Guide: Constructing a (Lisp) Interpreter (Using Python) (2010)

This resource serves a dual purpose: providing a general overview of how to implement interpreters for programming languages and specifically guiding the creation of an interpreter for the majority of the Scheme Lisp dialect, utilizing Python 3 as the host language.

~~Years ago, I demonstrated how to build a semi-practical Scheme interpreter using Java and Common Lisp.~~

The objective here is to present, with maximum simplicity and brevity, what Alan Kay described as the "Maxwell's Equations of Software." But why is this pursuit significant?

"If you don't know how compilers work, then you don't know how computers work." — Steve Yegge

Yegge identifies eight distinct problems that can be addressed via compilers (or interpreters, though Yegge often adds a layer of cynicism to his descriptions).

Syntax vs. Semantics in Scheme

To understand interpreters, we must distinguish between two concepts:

Syntax: The specific arrangement of characters required to form valid expressions or statements.
Semantics: The actual meaning or logic behind those expressions.

For instance, in mathematical notation, the syntax for adding one and two is 1 + 2. The semantics is the act of performing addition on those two integers, which results in the value 3. In formal terms, we say the expression evaluates as: $\text{1 + 2} \rightarrow 3$

The Uniqueness of Scheme Syntax

Scheme deviates significantly from the norms of most mainstream languages. Compare the following logic:

Java Implementation:

if (x.val() > 0) { 
    return fn(A[i] + 3 * i, new String[] {"one", "two"}); 
}

Scheme Implementation:

(if (> (val x) 0) 
    (fn (+ (aref A i) (* 3 i)) 
        (quote (one two))))

While Java employs a complex array of syntactic rules—including infix operators, three different bracket types, operator precedence, semicolons, and dot notation—Scheme is radically simpler. In Scheme, everything is an expression.

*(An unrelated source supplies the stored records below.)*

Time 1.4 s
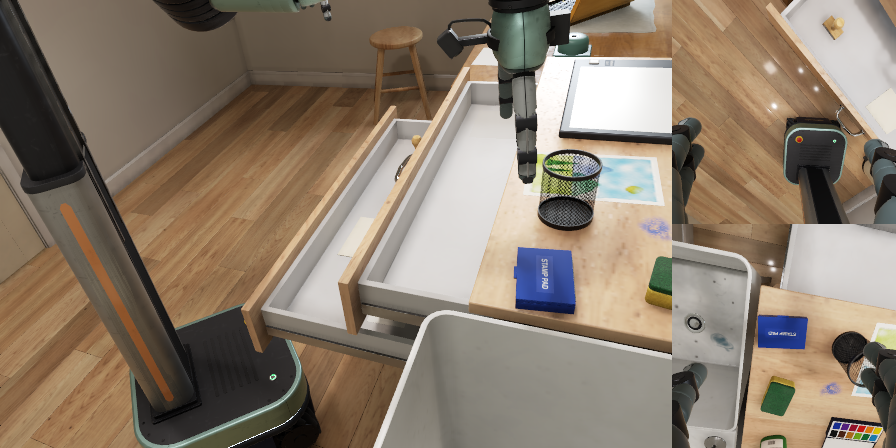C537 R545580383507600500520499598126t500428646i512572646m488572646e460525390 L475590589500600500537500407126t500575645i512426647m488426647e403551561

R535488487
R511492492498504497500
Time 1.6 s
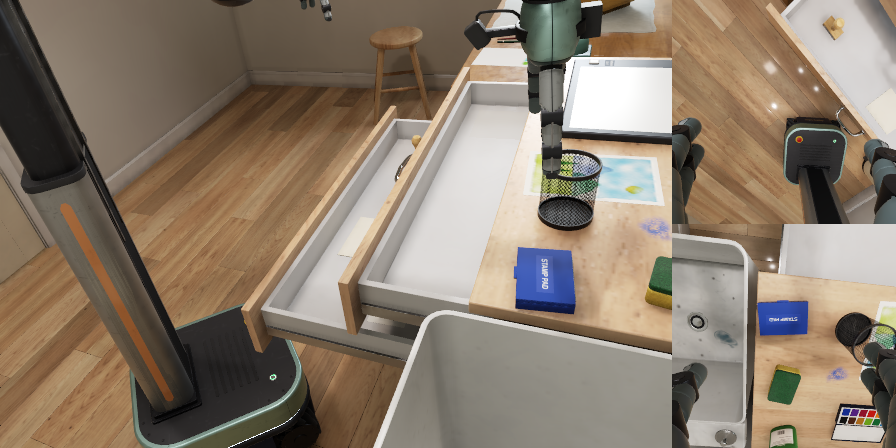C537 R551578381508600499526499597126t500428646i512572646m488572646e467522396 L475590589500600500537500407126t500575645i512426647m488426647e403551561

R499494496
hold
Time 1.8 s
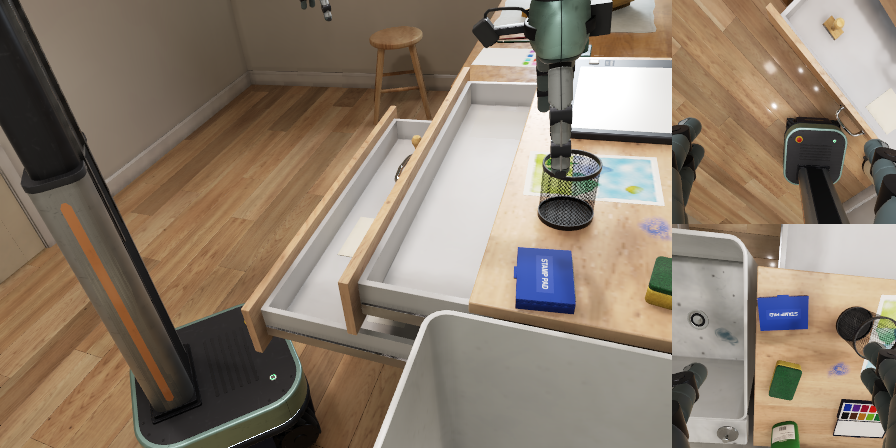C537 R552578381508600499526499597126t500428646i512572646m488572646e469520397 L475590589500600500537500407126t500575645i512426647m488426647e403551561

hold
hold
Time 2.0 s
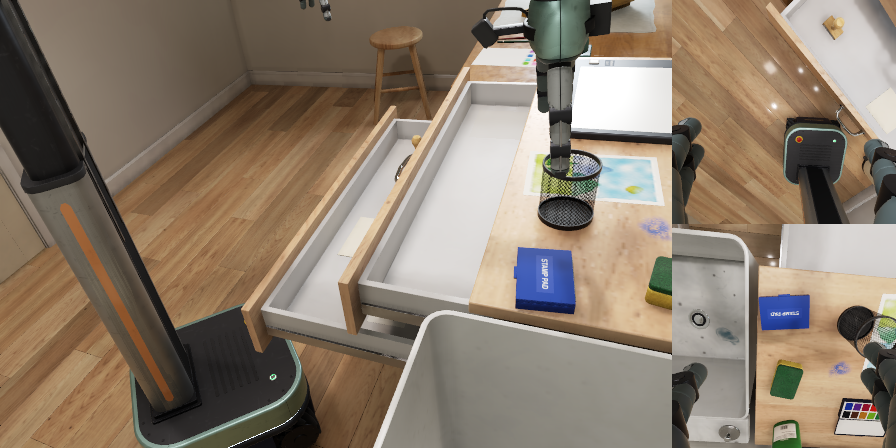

Atomic Expressions: These are indivisible units. In Scheme, these include numbers and symbols. Notably, operators like + are treated as symbols, just like fn or A.
List Expressions: These consist of an opening parenthesis (, followed by zero or more expressions, and a closing parenthesis ).

The first element of a list defines its behavior. If it starts with a keyword (e.g., (if ...)), it is known as a special form.

Complexity Comparison

The elegance of Scheme lies in its minimalism.

Language	Keywords	Syntactic Forms
Scheme	5	8
Python	33	110
Java	50	133

Though the abundance of parentheses can be daunting, it provides unmatched consistency. Some joke that Lisp stands for "Lots of Irritating Silly Parentheses," but it more accurately stands for "Lisp Is Syntactically Pure."

The Implementation Roadmap

To build the full interpreter, we will proceed in two distinct phases:

Phase 1: Define a stripped-down version called the Lispy Calculator.
Phase 2: Expand this into a near-complete Scheme language.

Language 1: The Lispy Calculator

The Lispy Calculator is a minimal subset of Scheme. It supports only five syntactic forms: two atomic types, two special forms, and the procedure call. It can handle any calculation a standard calculator can, provided you use prefix notation. Additionally, it introduces variable definitions and conditional logic.

Example: Calculating the area of a circle ( $\pi r^2$ ) with $r=10$

(define r 10)
(* pi (* r r))

Expression Reference Table

Expression	Syntax	Semantics & Example
Variable Reference	`symbol`	The symbol is treated as a name; it evaluates to the variable's stored value. <br> Ex: `r` $\rightarrow$ 10
Constant	`number`	A literal number evaluates to itself. <br> Ex: `12` $\rightarrow$ 12
Conditional	`(if test conseq alt)`	Evaluates `test`. If true, returns `conseq`; otherwise, returns `alt`. <br> Ex: `(if (< 10 20) (+ 1 1) (+ 3 3))` $\rightarrow$ 6
Definition	`(define symbol exp)`	Creates a new variable `symbol` and assigns it the value of `exp`.
Procedure Call	`(proc args...)`	If `proc` isn't `if`, `define`, or `quote`, it's a function. Evaluate `proc` and `args`, then apply the function. <br> Ex: `(sqrt ( 2 8))` $\rightarrow$ 4.0*

Anatomy of a Language Interpreter

An interpreter is divided into two primary stages:

Parsing: This component converts a raw string of characters into an internal representation. It verifies the syntax and typically produces an Abstract Syntax Tree (AST), which mirrors the nested structure of the code.
- Note: A compiler also starts with an AST but translates it into a series of machine-executable instructions rather than executing it directly.
Execution: The AST is processed according to the language's semantic rules. In our implementation, the execution function is named eval (which overrides Python's native eval function).

The Interpretation Pipeline

Practical Example: If we provide a program like (begin (def..., the interpreter will parse the string into a tree and then eval that tree to produce the final output.